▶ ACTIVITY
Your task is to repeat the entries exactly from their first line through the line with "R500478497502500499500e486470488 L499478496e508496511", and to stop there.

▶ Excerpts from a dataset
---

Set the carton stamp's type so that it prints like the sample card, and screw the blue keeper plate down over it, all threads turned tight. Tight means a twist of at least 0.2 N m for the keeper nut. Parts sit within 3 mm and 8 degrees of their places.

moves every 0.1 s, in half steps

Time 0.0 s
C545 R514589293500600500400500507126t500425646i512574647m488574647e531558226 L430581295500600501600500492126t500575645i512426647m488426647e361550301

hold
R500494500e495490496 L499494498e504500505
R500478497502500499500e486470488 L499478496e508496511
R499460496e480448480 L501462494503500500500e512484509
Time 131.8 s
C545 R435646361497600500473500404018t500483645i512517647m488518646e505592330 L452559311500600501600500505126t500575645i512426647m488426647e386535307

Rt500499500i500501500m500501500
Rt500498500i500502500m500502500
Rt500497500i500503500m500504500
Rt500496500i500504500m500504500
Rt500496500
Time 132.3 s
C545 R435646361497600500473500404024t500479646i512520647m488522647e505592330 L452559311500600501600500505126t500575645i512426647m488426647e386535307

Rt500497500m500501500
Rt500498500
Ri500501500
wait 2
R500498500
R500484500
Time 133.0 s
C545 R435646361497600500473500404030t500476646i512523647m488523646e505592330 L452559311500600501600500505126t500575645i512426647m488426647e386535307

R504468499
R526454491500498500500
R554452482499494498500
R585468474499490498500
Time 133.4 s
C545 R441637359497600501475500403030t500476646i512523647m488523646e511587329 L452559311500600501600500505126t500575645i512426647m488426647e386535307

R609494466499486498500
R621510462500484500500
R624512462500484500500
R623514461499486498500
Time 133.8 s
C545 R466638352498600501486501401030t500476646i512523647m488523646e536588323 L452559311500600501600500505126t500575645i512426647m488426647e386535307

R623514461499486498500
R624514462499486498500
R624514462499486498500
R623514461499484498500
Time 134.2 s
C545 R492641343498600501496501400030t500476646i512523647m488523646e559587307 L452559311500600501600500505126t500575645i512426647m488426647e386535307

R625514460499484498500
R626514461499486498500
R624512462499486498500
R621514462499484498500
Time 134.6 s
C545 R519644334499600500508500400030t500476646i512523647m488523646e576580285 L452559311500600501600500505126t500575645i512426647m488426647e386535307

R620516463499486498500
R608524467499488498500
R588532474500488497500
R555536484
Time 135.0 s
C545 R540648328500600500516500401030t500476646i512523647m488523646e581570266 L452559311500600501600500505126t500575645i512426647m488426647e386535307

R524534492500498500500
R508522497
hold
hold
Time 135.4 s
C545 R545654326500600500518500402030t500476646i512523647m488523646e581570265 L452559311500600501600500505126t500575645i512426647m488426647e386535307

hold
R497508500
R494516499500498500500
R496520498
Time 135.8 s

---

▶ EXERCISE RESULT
Set the carton stamp's type so that it prints like the sample card, and screw the blue keeper plate down over it, all threads turned tight. Tight means a twist of at least 0.2 N m for the keeper nut. Parts sit within 3 mm and 8 degrees of their places.

moves every 0.1 s, in half steps

Time 0.0 s
C545 R514589293500600500400500507126t500425646i512574647m488574647e531558226 L430581295500600501600500492126t500575645i512426647m488426647e361550301

hold
R500494500e495490496 L499494498e504500505
R500478497502500499500e486470488 L499478496e508496511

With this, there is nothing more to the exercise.